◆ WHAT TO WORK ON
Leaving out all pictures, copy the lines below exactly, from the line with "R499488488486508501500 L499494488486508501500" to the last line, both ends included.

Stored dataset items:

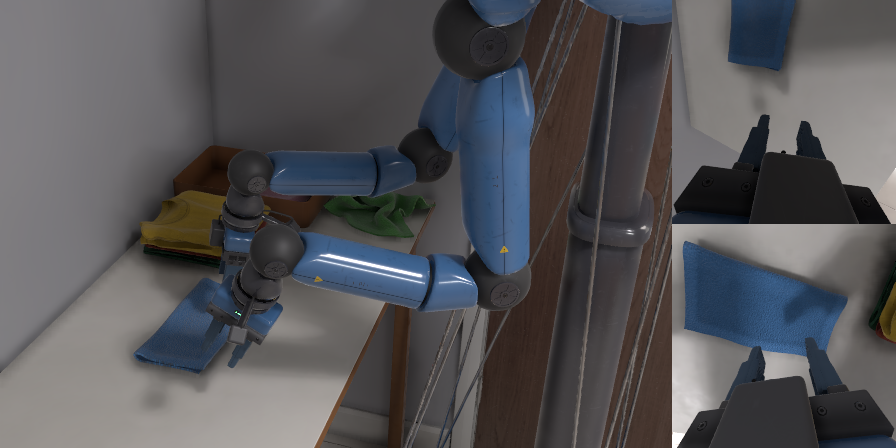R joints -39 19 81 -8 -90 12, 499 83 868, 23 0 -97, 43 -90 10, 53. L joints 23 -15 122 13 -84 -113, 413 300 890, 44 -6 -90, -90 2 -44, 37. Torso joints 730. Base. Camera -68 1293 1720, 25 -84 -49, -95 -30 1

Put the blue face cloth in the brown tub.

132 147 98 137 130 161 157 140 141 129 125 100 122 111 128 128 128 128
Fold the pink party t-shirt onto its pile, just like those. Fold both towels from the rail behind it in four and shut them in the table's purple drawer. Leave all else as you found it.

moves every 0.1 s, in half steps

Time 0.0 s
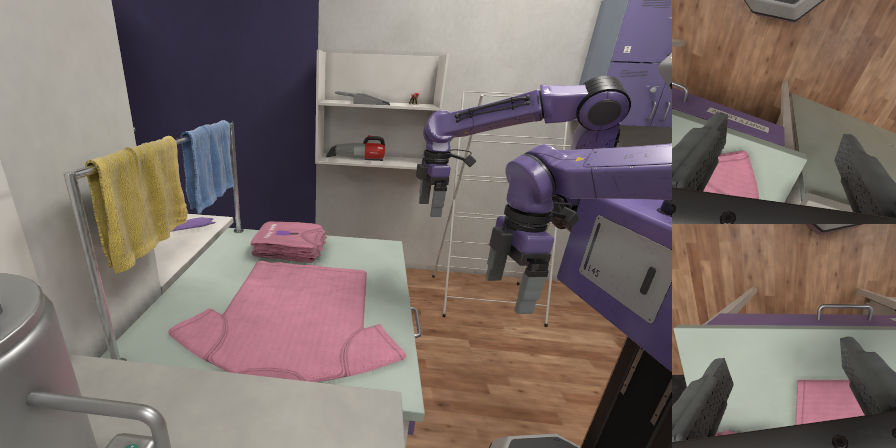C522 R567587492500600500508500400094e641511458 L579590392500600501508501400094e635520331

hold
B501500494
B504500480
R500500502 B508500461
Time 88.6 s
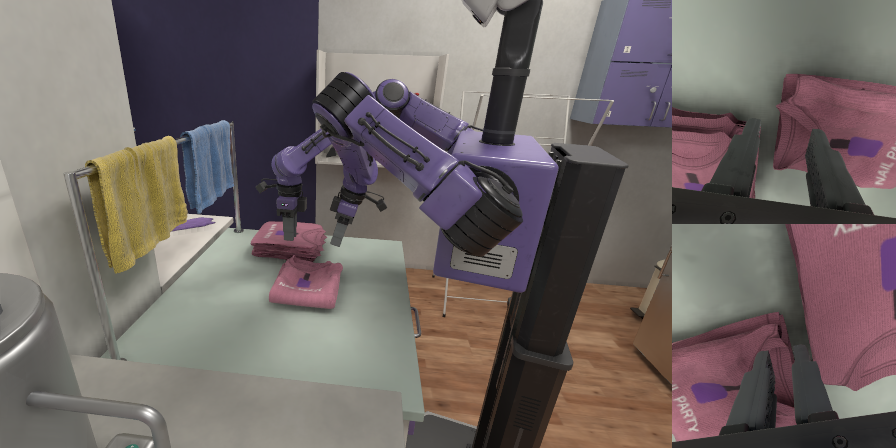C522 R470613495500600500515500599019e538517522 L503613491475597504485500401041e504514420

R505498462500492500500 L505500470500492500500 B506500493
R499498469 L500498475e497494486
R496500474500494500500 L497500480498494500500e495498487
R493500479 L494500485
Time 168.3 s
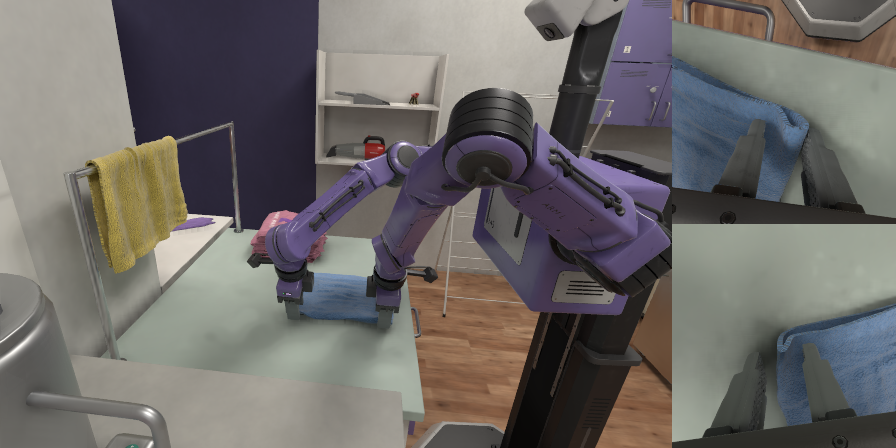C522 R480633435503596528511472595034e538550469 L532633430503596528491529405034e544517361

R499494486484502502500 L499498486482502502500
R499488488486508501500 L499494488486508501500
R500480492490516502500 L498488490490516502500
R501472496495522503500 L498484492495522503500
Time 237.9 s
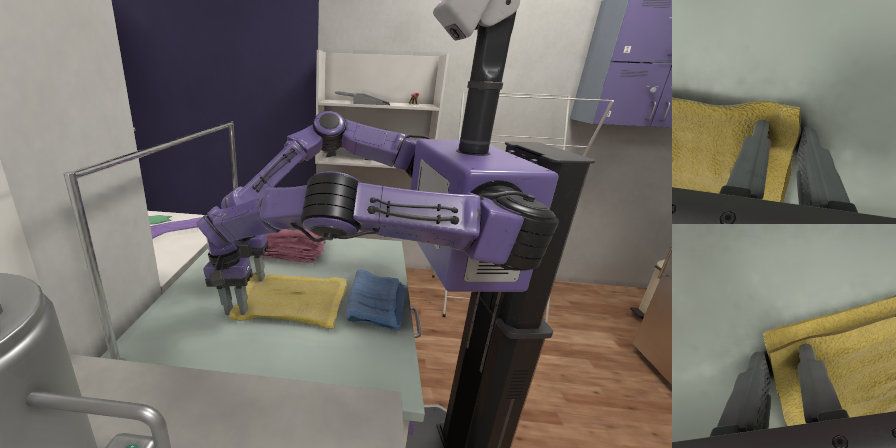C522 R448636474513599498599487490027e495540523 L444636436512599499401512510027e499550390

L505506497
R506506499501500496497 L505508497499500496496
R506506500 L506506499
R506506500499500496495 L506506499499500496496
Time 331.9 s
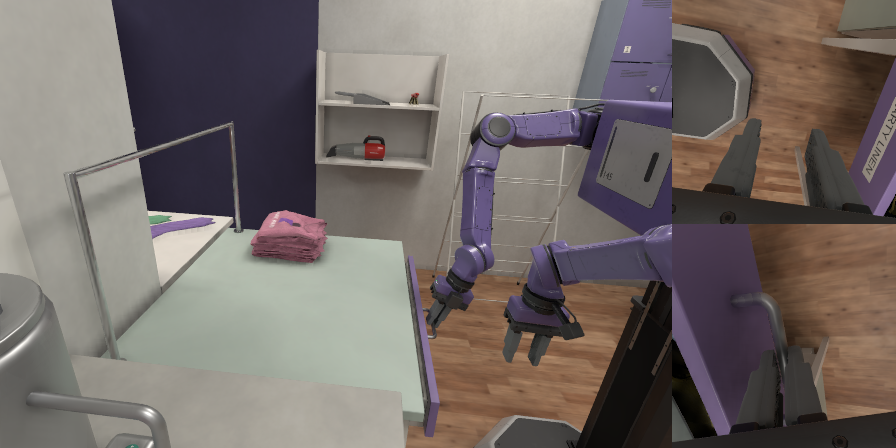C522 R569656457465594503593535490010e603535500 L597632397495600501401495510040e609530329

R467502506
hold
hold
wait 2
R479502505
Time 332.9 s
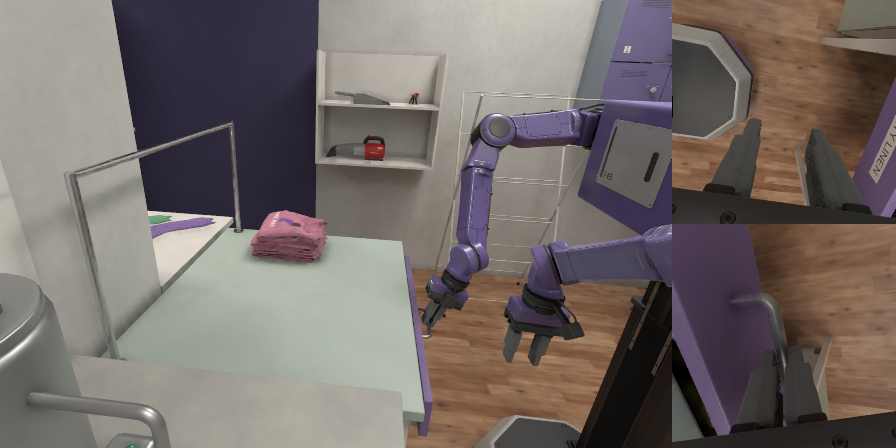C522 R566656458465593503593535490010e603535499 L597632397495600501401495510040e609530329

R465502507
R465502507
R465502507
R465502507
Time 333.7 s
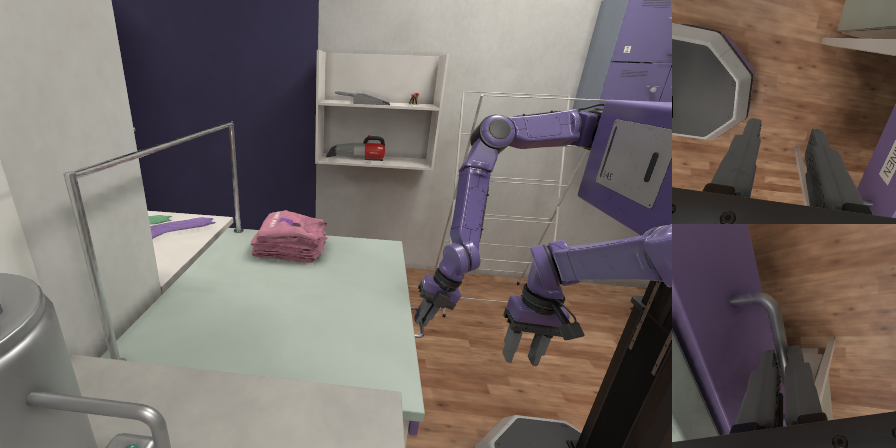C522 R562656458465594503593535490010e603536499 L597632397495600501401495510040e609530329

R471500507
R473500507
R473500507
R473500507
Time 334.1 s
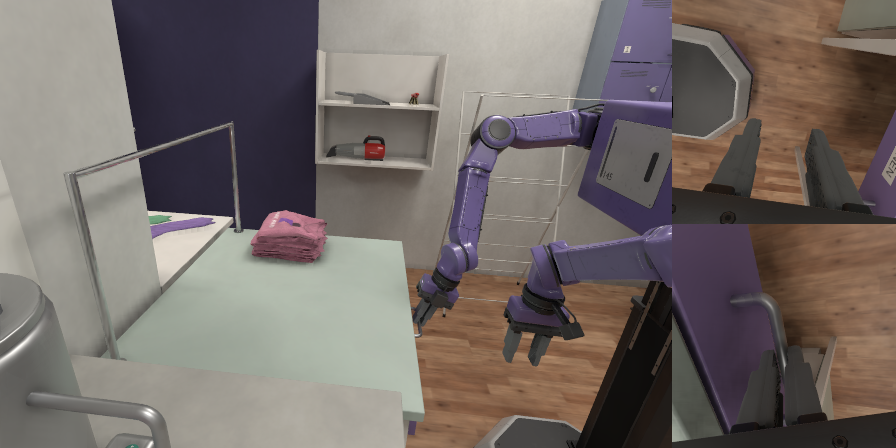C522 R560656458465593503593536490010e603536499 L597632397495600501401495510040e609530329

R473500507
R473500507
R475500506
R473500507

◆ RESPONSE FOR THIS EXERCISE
R499488488486508501500 L499494488486508501500
R500480492490516502500 L498488490490516502500
R501472496495522503500 L498484492495522503500
Time 237.9 s
C522 R448636474513599498599487490027e495540523 L444636436512599499401512510027e499550390

L505506497
R506506499501500496497 L505508497499500496496
R506506500 L506506499
R506506500499500496495 L506506499499500496496
Time 331.9 s
C522 R569656457465594503593535490010e603535500 L597632397495600501401495510040e609530329

R467502506
hold
hold
wait 2
R479502505
Time 332.9 s
C522 R566656458465593503593535490010e603535499 L597632397495600501401495510040e609530329

R465502507
R465502507
R465502507
R465502507
Time 333.7 s
C522 R562656458465594503593535490010e603536499 L597632397495600501401495510040e609530329

R471500507
R473500507
R473500507
R473500507
Time 334.1 s
C522 R560656458465593503593536490010e603536499 L597632397495600501401495510040e609530329

R473500507
R473500507
R475500506
R473500507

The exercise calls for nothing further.